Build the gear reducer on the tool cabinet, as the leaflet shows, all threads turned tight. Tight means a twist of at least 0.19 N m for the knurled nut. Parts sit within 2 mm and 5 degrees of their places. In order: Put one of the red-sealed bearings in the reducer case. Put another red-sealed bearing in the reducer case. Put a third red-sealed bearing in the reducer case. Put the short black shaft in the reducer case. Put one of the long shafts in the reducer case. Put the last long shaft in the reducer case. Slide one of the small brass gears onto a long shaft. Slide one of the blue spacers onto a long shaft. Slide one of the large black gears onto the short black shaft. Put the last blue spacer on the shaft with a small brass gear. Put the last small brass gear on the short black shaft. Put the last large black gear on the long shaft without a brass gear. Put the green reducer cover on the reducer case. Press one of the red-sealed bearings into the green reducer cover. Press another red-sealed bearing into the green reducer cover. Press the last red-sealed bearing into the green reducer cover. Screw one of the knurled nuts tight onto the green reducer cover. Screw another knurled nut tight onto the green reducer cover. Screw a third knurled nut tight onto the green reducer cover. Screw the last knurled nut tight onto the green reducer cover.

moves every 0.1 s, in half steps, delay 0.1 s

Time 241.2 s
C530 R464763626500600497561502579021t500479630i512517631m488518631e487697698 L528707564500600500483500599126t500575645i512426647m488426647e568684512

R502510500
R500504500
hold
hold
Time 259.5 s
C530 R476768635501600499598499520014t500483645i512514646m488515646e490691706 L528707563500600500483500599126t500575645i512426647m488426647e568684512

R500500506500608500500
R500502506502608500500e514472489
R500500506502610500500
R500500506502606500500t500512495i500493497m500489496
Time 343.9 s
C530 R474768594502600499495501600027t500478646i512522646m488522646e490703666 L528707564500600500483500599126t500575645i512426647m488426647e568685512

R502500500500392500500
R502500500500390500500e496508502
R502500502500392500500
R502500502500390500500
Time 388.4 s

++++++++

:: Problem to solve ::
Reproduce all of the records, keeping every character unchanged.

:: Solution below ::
Build the gear reducer on the tool cabinet, as the leaflet shows, all threads turned tight. Tight means a twist of at least 0.19 N m for the knurled nut. Parts sit within 2 mm and 5 degrees of their places. In order: Put one of the red-sealed bearings in the reducer case. Put another red-sealed bearing in the reducer case. Put a third red-sealed bearing in the reducer case. Put the short black shaft in the reducer case. Put one of the long shafts in the reducer case. Put the last long shaft in the reducer case. Slide one of the small brass gears onto a long shaft. Slide one of the blue spacers onto a long shaft. Slide one of the large black gears onto the short black shaft. Put the last blue spacer on the shaft with a small brass gear. Put the last small brass gear on the short black shaft. Put the last large black gear on the long shaft without a brass gear. Put the green reducer cover on the reducer case. Press one of the red-sealed bearings into the green reducer cover. Press another red-sealed bearing into the green reducer cover. Press the last red-sealed bearing into the green reducer cover. Screw one of the knurled nuts tight onto the green reducer cover. Screw another knurled nut tight onto the green reducer cover. Screw a third knurled nut tight onto the green reducer cover. Screw the last knurled nut tight onto the green reducer cover.

moves every 0.1 s, in half steps, delay 0.1 s

Time 241.2 s
C530 R464763626500600497561502579021t500479630i512517631m488518631e487697698 L528707564500600500483500599126t500575645i512426647m488426647e568684512

R502510500
R500504500
hold
hold
Time 259.5 s
C530 R476768635501600499598499520014t500483645i512514646m488515646e490691706 L528707563500600500483500599126t500575645i512426647m488426647e568684512

R500500506500608500500
R500502506502608500500e514472489
R500500506502610500500
R500500506502606500500t500512495i500493497m500489496
Time 343.9 s
C530 R474768594502600499495501600027t500478646i512522646m488522646e490703666 L528707564500600500483500599126t500575645i512426647m488426647e568685512

R502500500500392500500
R502500500500390500500e496508502
R502500502500392500500
R502500502500390500500
Time 388.4 s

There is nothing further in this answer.